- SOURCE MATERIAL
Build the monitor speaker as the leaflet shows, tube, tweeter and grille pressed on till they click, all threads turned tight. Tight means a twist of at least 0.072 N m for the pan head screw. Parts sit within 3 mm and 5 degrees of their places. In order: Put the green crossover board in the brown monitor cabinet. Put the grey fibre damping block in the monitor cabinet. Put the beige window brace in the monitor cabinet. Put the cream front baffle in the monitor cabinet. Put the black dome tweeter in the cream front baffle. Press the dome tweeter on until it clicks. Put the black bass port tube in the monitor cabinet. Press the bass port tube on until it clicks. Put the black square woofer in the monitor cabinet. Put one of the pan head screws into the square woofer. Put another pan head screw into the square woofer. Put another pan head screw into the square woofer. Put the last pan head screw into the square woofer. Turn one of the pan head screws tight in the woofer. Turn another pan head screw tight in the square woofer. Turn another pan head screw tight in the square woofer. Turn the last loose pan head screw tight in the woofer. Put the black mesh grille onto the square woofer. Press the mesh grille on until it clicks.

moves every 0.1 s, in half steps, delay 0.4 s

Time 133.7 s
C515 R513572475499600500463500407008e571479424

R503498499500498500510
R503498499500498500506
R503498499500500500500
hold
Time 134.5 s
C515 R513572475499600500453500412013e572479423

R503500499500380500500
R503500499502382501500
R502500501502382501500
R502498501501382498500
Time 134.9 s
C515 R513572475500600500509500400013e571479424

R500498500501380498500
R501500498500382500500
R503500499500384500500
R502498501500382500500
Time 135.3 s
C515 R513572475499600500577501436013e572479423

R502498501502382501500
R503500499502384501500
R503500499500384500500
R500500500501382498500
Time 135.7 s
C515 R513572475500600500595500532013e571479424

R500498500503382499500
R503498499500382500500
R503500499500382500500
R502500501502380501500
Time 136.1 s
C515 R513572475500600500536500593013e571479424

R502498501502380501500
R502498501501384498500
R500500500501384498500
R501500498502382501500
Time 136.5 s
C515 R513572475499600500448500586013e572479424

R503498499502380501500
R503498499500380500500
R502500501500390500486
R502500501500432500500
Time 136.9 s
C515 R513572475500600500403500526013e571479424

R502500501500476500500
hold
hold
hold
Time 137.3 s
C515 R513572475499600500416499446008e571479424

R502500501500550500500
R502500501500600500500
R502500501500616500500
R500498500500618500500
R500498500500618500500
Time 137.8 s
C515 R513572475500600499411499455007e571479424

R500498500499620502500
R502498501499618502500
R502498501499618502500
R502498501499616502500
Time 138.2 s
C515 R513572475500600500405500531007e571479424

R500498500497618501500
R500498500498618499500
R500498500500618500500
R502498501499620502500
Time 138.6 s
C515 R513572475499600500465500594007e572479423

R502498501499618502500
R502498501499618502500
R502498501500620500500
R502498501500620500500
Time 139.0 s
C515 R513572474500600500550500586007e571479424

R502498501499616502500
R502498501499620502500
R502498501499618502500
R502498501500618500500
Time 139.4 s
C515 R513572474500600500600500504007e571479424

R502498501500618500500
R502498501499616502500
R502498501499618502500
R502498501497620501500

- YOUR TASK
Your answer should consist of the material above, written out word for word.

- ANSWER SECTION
Build the monitor speaker as the leaflet shows, tube, tweeter and grille pressed on till they click, all threads turned tight. Tight means a twist of at least 0.072 N m for the pan head screw. Parts sit within 3 mm and 5 degrees of their places. In order: Put the green crossover board in the brown monitor cabinet. Put the grey fibre damping block in the monitor cabinet. Put the beige window brace in the monitor cabinet. Put the cream front baffle in the monitor cabinet. Put the black dome tweeter in the cream front baffle. Press the dome tweeter on until it clicks. Put the black bass port tube in the monitor cabinet. Press the bass port tube on until it clicks. Put the black square woofer in the monitor cabinet. Put one of the pan head screws into the square woofer. Put another pan head screw into the square woofer. Put another pan head screw into the square woofer. Put the last pan head screw into the square woofer. Turn one of the pan head screws tight in the woofer. Turn another pan head screw tight in the square woofer. Turn another pan head screw tight in the square woofer. Turn the last loose pan head screw tight in the woofer. Put the black mesh grille onto the square woofer. Press the mesh grille on until it clicks.

moves every 0.1 s, in half steps, delay 0.4 s

Time 133.7 s
C515 R513572475499600500463500407008e571479424

R503498499500498500510
R503498499500498500506
R503498499500500500500
hold
Time 134.5 s
C515 R513572475499600500453500412013e572479423

R503500499500380500500
R503500499502382501500
R502500501502382501500
R502498501501382498500
Time 134.9 s
C515 R513572475500600500509500400013e571479424

R500498500501380498500
R501500498500382500500
R503500499500384500500
R502498501500382500500
Time 135.3 s
C515 R513572475499600500577501436013e572479423

R502498501502382501500
R503500499502384501500
R503500499500384500500
R500500500501382498500
Time 135.7 s
C515 R513572475500600500595500532013e571479424

R500498500503382499500
R503498499500382500500
R503500499500382500500
R502500501502380501500
Time 136.1 s
C515 R513572475500600500536500593013e571479424

R502498501502380501500
R502498501501384498500
R500500500501384498500
R501500498502382501500
Time 136.5 s
C515 R513572475499600500448500586013e572479424

R503498499502380501500
R503498499500380500500
R502500501500390500486
R502500501500432500500
Time 136.9 s
C515 R513572475500600500403500526013e571479424

R502500501500476500500
hold
hold
hold
Time 137.3 s
C515 R513572475499600500416499446008e571479424

R502500501500550500500
R502500501500600500500
R502500501500616500500
R500498500500618500500
R500498500500618500500
Time 137.8 s
C515 R513572475500600499411499455007e571479424

R500498500499620502500
R502498501499618502500
R502498501499618502500
R502498501499616502500
Time 138.2 s
C515 R513572475500600500405500531007e571479424

R500498500497618501500
R500498500498618499500
R500498500500618500500
R502498501499620502500
Time 138.6 s
C515 R513572475499600500465500594007e572479423

R502498501499618502500
R502498501499618502500
R502498501500620500500
R502498501500620500500
Time 139.0 s
C515 R513572474500600500550500586007e571479424

R502498501499616502500
R502498501499620502500
R502498501499618502500
R502498501500618500500
Time 139.4 s
C515 R513572474500600500600500504007e571479424

R502498501500618500500
R502498501499616502500
R502498501499618502500
R502498501497620501500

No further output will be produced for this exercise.